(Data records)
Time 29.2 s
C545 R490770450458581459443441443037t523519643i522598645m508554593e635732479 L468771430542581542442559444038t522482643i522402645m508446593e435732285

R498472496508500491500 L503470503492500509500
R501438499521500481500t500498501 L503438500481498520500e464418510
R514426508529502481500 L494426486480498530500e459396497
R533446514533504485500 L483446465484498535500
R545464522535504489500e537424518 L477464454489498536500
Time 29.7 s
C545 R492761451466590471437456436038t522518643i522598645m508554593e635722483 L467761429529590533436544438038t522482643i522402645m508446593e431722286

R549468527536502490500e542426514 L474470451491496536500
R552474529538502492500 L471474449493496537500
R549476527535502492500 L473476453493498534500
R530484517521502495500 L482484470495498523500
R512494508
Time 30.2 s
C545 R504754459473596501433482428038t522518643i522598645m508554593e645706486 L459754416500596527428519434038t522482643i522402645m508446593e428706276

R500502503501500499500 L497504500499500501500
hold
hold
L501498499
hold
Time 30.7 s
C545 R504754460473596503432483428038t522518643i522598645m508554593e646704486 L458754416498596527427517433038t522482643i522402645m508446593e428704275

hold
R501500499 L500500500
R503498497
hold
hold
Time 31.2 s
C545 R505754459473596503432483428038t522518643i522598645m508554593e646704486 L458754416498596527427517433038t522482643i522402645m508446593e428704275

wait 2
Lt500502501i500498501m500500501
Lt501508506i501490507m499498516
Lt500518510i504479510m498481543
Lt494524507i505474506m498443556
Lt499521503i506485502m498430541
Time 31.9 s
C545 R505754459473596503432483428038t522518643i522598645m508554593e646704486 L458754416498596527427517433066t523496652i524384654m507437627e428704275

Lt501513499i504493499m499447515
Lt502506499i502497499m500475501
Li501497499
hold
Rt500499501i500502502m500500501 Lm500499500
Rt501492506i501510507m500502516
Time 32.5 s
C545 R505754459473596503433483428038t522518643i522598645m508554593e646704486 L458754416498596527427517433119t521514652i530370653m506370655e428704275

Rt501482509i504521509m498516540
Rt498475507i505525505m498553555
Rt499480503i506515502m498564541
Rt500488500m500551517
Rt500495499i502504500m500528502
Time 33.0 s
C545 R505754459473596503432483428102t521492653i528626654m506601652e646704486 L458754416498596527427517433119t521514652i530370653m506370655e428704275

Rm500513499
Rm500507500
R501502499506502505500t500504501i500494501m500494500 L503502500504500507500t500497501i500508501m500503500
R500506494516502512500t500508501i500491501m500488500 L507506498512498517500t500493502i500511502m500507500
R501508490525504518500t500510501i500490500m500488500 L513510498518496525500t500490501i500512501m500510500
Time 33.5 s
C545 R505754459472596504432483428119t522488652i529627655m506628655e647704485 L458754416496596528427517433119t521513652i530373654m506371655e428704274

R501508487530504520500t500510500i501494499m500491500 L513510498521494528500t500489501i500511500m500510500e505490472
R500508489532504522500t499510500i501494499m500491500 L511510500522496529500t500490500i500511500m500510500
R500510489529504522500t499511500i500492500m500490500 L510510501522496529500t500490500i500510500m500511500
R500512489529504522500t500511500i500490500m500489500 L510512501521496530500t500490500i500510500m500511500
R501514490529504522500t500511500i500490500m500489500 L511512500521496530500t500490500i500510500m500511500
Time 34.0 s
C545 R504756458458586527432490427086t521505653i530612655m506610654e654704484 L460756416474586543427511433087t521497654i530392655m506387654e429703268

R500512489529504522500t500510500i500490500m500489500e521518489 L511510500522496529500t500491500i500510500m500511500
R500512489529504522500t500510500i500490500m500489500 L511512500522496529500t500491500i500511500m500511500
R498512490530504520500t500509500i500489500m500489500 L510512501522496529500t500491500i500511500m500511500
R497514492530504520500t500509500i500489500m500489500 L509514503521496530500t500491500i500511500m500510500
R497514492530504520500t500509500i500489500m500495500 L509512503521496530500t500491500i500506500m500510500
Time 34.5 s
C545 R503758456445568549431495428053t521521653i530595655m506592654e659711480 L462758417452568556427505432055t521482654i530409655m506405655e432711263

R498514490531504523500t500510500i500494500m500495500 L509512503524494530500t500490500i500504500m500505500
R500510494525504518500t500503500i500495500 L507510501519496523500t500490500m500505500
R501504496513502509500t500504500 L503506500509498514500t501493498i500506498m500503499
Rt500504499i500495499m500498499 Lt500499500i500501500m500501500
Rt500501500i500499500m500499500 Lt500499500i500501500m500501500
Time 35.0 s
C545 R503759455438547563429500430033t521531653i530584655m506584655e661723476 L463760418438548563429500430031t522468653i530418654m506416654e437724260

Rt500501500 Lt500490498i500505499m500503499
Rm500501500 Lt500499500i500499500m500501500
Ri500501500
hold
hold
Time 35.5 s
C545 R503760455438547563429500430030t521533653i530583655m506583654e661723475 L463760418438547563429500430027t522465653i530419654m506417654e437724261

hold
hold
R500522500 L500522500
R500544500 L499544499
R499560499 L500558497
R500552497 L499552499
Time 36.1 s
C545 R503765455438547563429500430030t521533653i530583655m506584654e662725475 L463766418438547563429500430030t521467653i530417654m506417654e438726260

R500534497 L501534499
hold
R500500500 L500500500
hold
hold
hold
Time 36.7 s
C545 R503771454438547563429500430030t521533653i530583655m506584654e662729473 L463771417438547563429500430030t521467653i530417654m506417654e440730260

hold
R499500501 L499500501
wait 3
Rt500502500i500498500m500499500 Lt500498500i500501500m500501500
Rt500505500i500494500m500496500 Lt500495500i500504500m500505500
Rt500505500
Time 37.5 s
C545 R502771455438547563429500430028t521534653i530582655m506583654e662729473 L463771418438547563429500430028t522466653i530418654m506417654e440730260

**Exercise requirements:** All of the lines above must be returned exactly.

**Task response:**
Time 29.2 s
C545 R490770450458581459443441443037t523519643i522598645m508554593e635732479 L468771430542581542442559444038t522482643i522402645m508446593e435732285

R498472496508500491500 L503470503492500509500
R501438499521500481500t500498501 L503438500481498520500e464418510
R514426508529502481500 L494426486480498530500e459396497
R533446514533504485500 L483446465484498535500
R545464522535504489500e537424518 L477464454489498536500
Time 29.7 s
C545 R492761451466590471437456436038t522518643i522598645m508554593e635722483 L467761429529590533436544438038t522482643i522402645m508446593e431722286

R549468527536502490500e542426514 L474470451491496536500
R552474529538502492500 L471474449493496537500
R549476527535502492500 L473476453493498534500
R530484517521502495500 L482484470495498523500
R512494508
Time 30.2 s
C545 R504754459473596501433482428038t522518643i522598645m508554593e645706486 L459754416500596527428519434038t522482643i522402645m508446593e428706276

R500502503501500499500 L497504500499500501500
hold
hold
L501498499
hold
Time 30.7 s
C545 R504754460473596503432483428038t522518643i522598645m508554593e646704486 L458754416498596527427517433038t522482643i522402645m508446593e428704275

hold
R501500499 L500500500
R503498497
hold
hold
Time 31.2 s
C545 R505754459473596503432483428038t522518643i522598645m508554593e646704486 L458754416498596527427517433038t522482643i522402645m508446593e428704275

wait 2
Lt500502501i500498501m500500501
Lt501508506i501490507m499498516
Lt500518510i504479510m498481543
Lt494524507i505474506m498443556
Lt499521503i506485502m498430541
Time 31.9 s
C545 R505754459473596503432483428038t522518643i522598645m508554593e646704486 L458754416498596527427517433066t523496652i524384654m507437627e428704275

Lt501513499i504493499m499447515
Lt502506499i502497499m500475501
Li501497499
hold
Rt500499501i500502502m500500501 Lm500499500
Rt501492506i501510507m500502516
Time 32.5 s
C545 R505754459473596503433483428038t522518643i522598645m508554593e646704486 L458754416498596527427517433119t521514652i530370653m506370655e428704275

Rt501482509i504521509m498516540
Rt498475507i505525505m498553555
Rt499480503i506515502m498564541
Rt500488500m500551517
Rt500495499i502504500m500528502
Time 33.0 s
C545 R505754459473596503432483428102t521492653i528626654m506601652e646704486 L458754416498596527427517433119t521514652i530370653m506370655e428704275

Rm500513499
Rm500507500
R501502499506502505500t500504501i500494501m500494500 L503502500504500507500t500497501i500508501m500503500
R500506494516502512500t500508501i500491501m500488500 L507506498512498517500t500493502i500511502m500507500
R501508490525504518500t500510501i500490500m500488500 L513510498518496525500t500490501i500512501m500510500
Time 33.5 s
C545 R505754459472596504432483428119t522488652i529627655m506628655e647704485 L458754416496596528427517433119t521513652i530373654m506371655e428704274

R501508487530504520500t500510500i501494499m500491500 L513510498521494528500t500489501i500511500m500510500e505490472
R500508489532504522500t499510500i501494499m500491500 L511510500522496529500t500490500i500511500m500510500
R500510489529504522500t499511500i500492500m500490500 L510510501522496529500t500490500i500510500m500511500
R500512489529504522500t500511500i500490500m500489500 L510512501521496530500t500490500i500510500m500511500
R501514490529504522500t500511500i500490500m500489500 L511512500521496530500t500490500i500510500m500511500
Time 34.0 s
C545 R504756458458586527432490427086t521505653i530612655m506610654e654704484 L460756416474586543427511433087t521497654i530392655m506387654e429703268

R500512489529504522500t500510500i500490500m500489500e521518489 L511510500522496529500t500491500i500510500m500511500
R500512489529504522500t500510500i500490500m500489500 L511512500522496529500t500491500i500511500m500511500
R498512490530504520500t500509500i500489500m500489500 L510512501522496529500t500491500i500511500m500511500
R497514492530504520500t500509500i500489500m500489500 L509514503521496530500t500491500i500511500m500510500
R497514492530504520500t500509500i500489500m500495500 L509512503521496530500t500491500i500506500m500510500
Time 34.5 s
C545 R503758456445568549431495428053t521521653i530595655m506592654e659711480 L462758417452568556427505432055t521482654i530409655m506405655e432711263

R498514490531504523500t500510500i500494500m500495500 L509512503524494530500t500490500i500504500m500505500
R500510494525504518500t500503500i500495500 L507510501519496523500t500490500m500505500
R501504496513502509500t500504500 L503506500509498514500t501493498i500506498m500503499
Rt500504499i500495499m500498499 Lt500499500i500501500m500501500
Rt500501500i500499500m500499500 Lt500499500i500501500m500501500
Time 35.0 s
C545 R503759455438547563429500430033t521531653i530584655m506584655e661723476 L463760418438548563429500430031t522468653i530418654m506416654e437724260

Rt500501500 Lt500490498i500505499m500503499
Rm500501500 Lt500499500i500499500m500501500
Ri500501500
hold
hold
Time 35.5 s
C545 R503760455438547563429500430030t521533653i530583655m506583654e661723475 L463760418438547563429500430027t522465653i530419654m506417654e437724261

hold
hold
R500522500 L500522500
R500544500 L499544499
R499560499 L500558497
R500552497 L499552499
Time 36.1 s
C545 R503765455438547563429500430030t521533653i530583655m506584654e662725475 L463766418438547563429500430030t521467653i530417654m506417654e438726260

R500534497 L501534499
hold
R500500500 L500500500
hold
hold
hold
Time 36.7 s
C545 R503771454438547563429500430030t521533653i530583655m506584654e662729473 L463771417438547563429500430030t521467653i530417654m506417654e440730260

hold
R499500501 L499500501
wait 3
Rt500502500i500498500m500499500 Lt500498500i500501500m500501500
Rt500505500i500494500m500496500 Lt500495500i500504500m500505500
Rt500505500
Time 37.5 s
C545 R502771455438547563429500430028t521534653i530582655m506583654e662729473 L463771418438547563429500430028t522466653i530418654m506417654e440730260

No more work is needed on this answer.